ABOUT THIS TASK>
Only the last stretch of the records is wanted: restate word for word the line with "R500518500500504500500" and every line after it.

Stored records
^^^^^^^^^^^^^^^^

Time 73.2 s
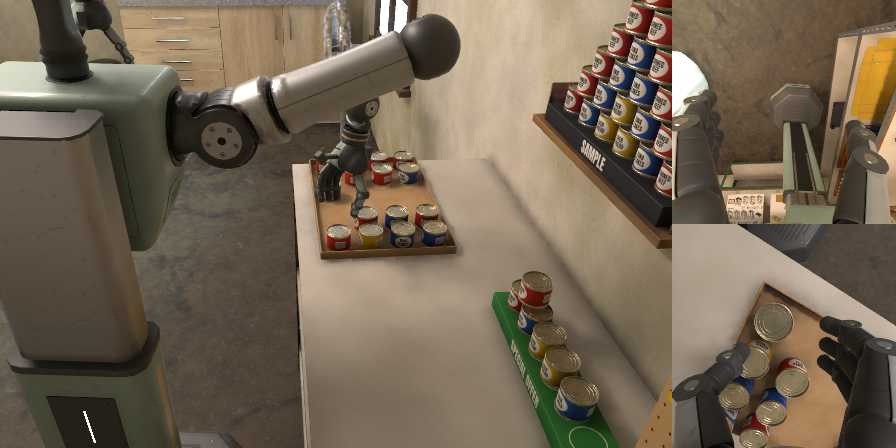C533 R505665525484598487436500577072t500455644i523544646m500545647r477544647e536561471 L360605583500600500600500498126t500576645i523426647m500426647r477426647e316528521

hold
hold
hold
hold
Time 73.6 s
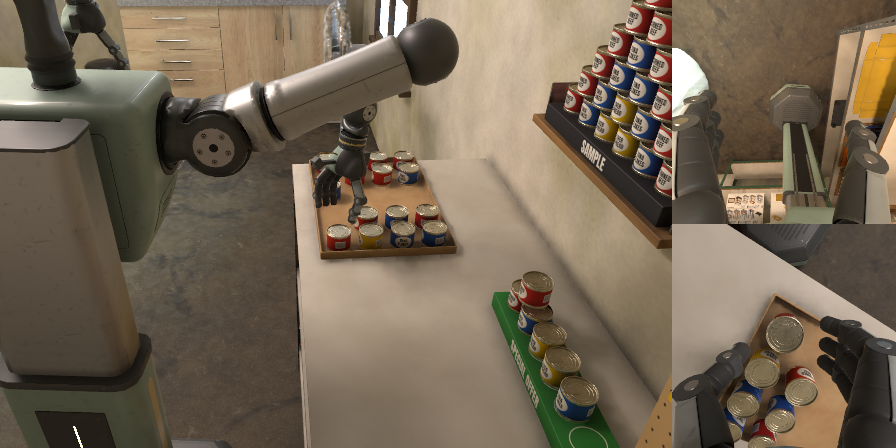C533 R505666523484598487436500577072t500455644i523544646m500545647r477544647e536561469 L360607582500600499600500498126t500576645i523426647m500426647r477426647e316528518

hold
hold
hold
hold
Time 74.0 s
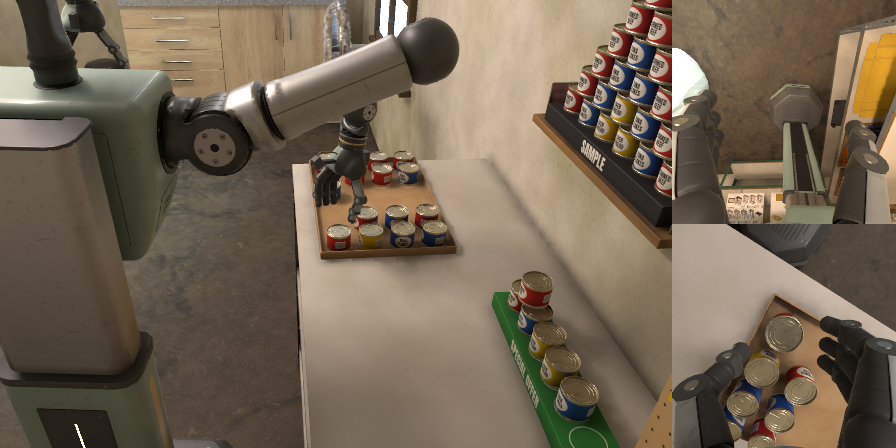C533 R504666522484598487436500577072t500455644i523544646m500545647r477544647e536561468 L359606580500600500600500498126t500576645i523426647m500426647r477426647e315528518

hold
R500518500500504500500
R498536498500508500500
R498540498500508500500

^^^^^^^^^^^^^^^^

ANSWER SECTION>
R500518500500504500500
R498536498500508500500
R498540498500508500500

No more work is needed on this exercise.